Discussing the latest standard in data: using your data warehouse to power business workflows (with Reverse ETL) and ensuring you can trust your data (with Data Observability).

Tejas Manohar.

Tejas Manohar

September 8, 2021

8 minutes

Solving Data's "Last Mile" Problem with Reverse ETL and Data Observability .
  • If out-of-date data is powering customer support communications, teams risk sending irrelevant messages at sensitive moments in the customer lifecycle.

  • If data powering your sales sequences (such as the completion of a free trial) is missing or delayed, then timely messages won't be sent and opportunities may be missed

  • If the pipeline sending customer data to your advertising platform breaks, ad spend can quickly veer off-track---leading to missed revenue or higher customer acquisition costs

  • Beyond the concrete business impact of poor data quality, internal teams may lose trust in data if downtime occurs regularly. For companies working to build a data-driven culture, this trust is a precious---but precarious---commodity.

    This is exactly why companies investing in Reverse ETL shouldn't skip the final layer in the modern data stack: Data Observability.

    What is Data Observability?

    Data Observability applies the principles of DevOps and application observability to data, using monitoring and alerting to detect data quality issues for the following pillars:

    data_observability_pillar.png

    • Freshness: Is the data recent? When was the last time it was generated? What upstream data is included/omitted?

    • Distribution: Is the data within accepted ranges? Is it properly formatted and complete?

    • Volume: Has all the expected data arrived?

    • Schema: What is the schema, and how has it changed? Who has made these changes and for what reasons?

    • Lineage: What are the upstream sources and downstream assets impacted by a given asset?

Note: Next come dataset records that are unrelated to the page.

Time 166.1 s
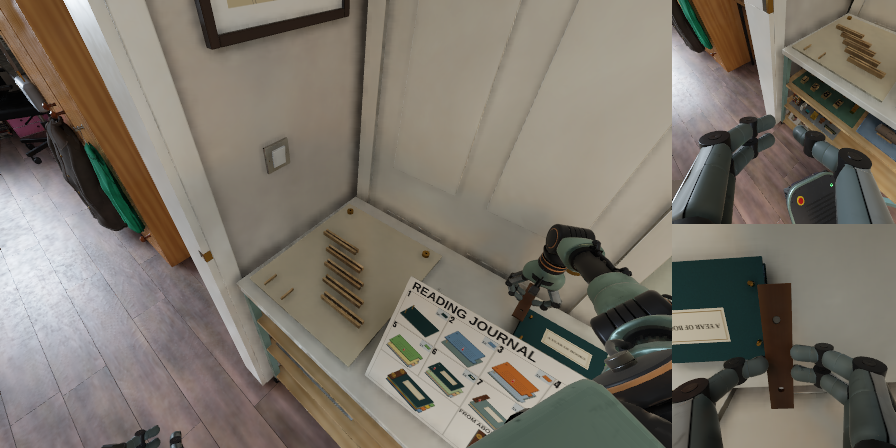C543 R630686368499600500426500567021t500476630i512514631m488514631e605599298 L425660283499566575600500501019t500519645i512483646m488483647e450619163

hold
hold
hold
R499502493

Who are the people generating this data, and who is relying on it for decision-making?

    Simply put, data observability helps data teams ensure that their pipelines and assets are accurate and trustworthy. Monitoring and alerting through data observability platforms help ensure that when incidents do occur, the responsible data team will be the first to know---and can intervene with business teams to prevent downstream impacts of unreliable data.

    How Reverse ETL and Data Observability work together to deliver trustworthy data---and preserve data engineering resources

    For overworked data engineering teams, Reverse ETL and Data Observability save valuable time and resources by democratizing data access---while ensuring reliability and providing visibility into how and when data is put to use.

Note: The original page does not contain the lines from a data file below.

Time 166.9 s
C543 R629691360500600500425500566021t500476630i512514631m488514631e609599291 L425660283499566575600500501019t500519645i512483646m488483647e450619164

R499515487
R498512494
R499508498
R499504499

    Reverse ETL products provide developers with change logs and a live debugger to enhance visibility into operational data flows. Alongside Data Observability's automated lineage and end-to-end monitoring of data assets and pipelines throughout the entire data lifecycle, both tools provide increased visibility and understanding of how data is accessed and interacted with throughout the organization.

    debugger_medium.png

    A live debugger, highlighting the API calls associated with each row of data synced

    Your data tools shouldn't be a black box, which is why leading Reverse ETL tools provide a live debugger for understanding the changes and API calls they make on your behalf. With Reverse ETL, business teams can access data directly in their preferred tools, acting on customer insights and events swiftly and designing workflows that automate data-driven processes. Reverse ETL tools act as the glue between data and business teams: data teams own the data models, and then business teams can use UIs like a point-and-click Audience Builder to define the data they need in their tools without needing to know SQL. This frees up data engineers from one-off tasks while enabling business teams to self-serve their data.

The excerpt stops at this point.